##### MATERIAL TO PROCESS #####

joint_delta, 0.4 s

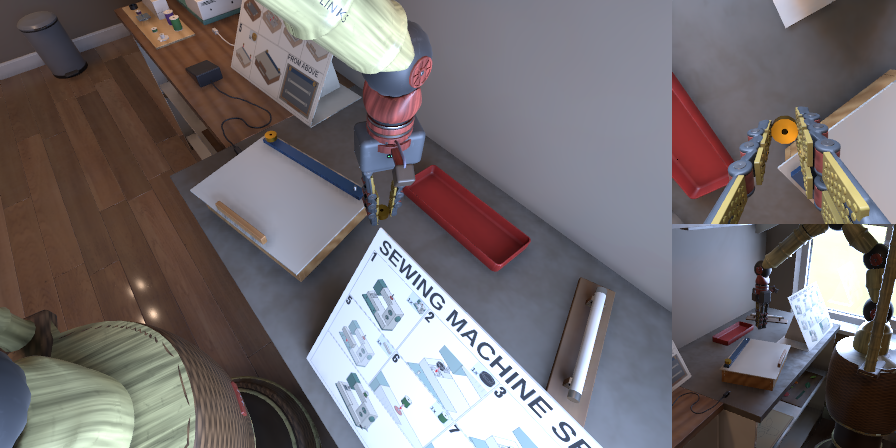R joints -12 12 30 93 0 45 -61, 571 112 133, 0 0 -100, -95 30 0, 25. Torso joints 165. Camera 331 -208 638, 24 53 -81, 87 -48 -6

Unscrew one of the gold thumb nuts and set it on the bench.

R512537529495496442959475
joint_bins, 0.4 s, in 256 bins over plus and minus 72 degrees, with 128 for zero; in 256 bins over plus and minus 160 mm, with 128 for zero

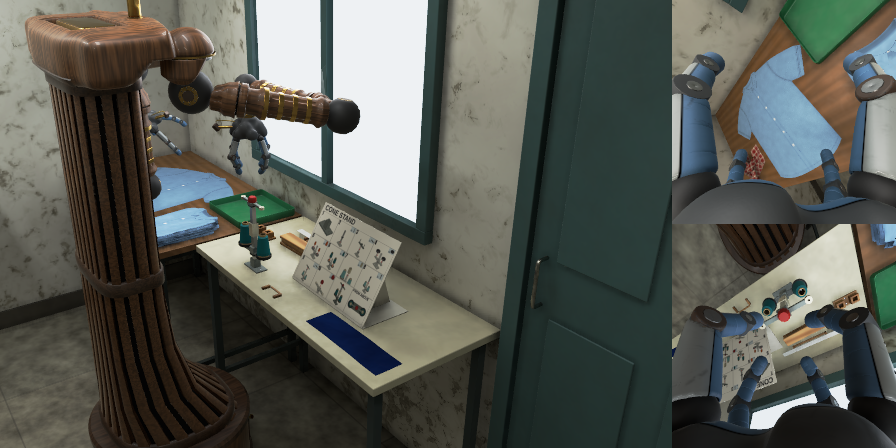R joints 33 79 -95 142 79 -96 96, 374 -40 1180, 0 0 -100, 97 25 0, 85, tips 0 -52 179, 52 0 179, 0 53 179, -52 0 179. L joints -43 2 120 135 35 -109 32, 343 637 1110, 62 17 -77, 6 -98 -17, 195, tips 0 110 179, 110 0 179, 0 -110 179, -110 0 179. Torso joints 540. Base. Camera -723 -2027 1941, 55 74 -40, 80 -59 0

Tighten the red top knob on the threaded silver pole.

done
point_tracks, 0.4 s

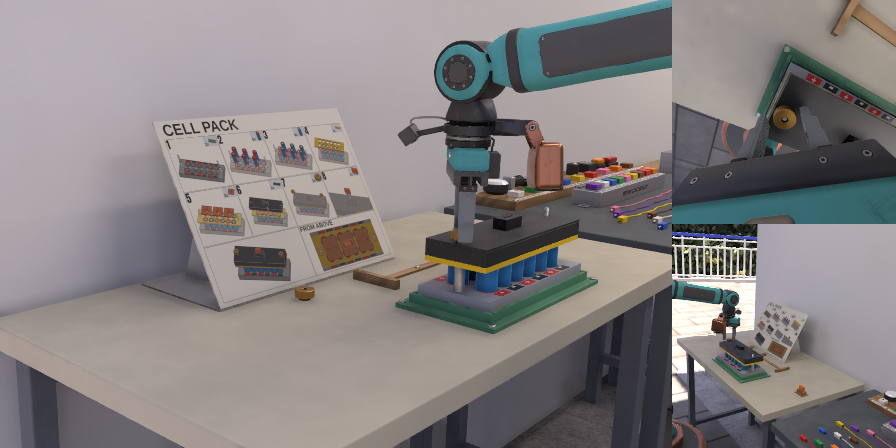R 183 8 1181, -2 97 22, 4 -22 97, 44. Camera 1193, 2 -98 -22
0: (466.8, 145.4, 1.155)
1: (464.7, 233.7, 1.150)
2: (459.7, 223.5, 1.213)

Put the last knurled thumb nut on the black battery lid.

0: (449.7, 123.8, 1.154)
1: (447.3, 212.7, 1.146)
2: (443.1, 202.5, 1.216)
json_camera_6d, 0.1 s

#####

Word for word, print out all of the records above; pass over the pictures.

joint_delta, 0.4 s

R joints -12 12 30 93 0 45 -61, 571 112 133, 0 0 -100, -95 30 0, 25. Torso joints 165. Camera 331 -208 638, 24 53 -81, 87 -48 -6

Unscrew one of the gold thumb nuts and set it on the bench.

R512537529495496442959475
joint_bins, 0.4 s, in 256 bins over plus and minus 72 degrees, with 128 for zero; in 256 bins over plus and minus 160 mm, with 128 for zero

R joints 33 79 -95 142 79 -96 96, 374 -40 1180, 0 0 -100, 97 25 0, 85, tips 0 -52 179, 52 0 179, 0 53 179, -52 0 179. L joints -43 2 120 135 35 -109 32, 343 637 1110, 62 17 -77, 6 -98 -17, 195, tips 0 110 179, 110 0 179, 0 -110 179, -110 0 179. Torso joints 540. Base. Camera -723 -2027 1941, 55 74 -40, 80 -59 0

Tighten the red top knob on the threaded silver pole.

done
point_tracks, 0.4 s

R 183 8 1181, -2 97 22, 4 -22 97, 44. Camera 1193, 2 -98 -22
0: (466.8, 145.4, 1.155)
1: (464.7, 233.7, 1.150)
2: (459.7, 223.5, 1.213)

Put the last knurled thumb nut on the black battery lid.

0: (449.7, 123.8, 1.154)
1: (447.3, 212.7, 1.146)
2: (443.1, 202.5, 1.216)
json_camera_6d, 0.1 s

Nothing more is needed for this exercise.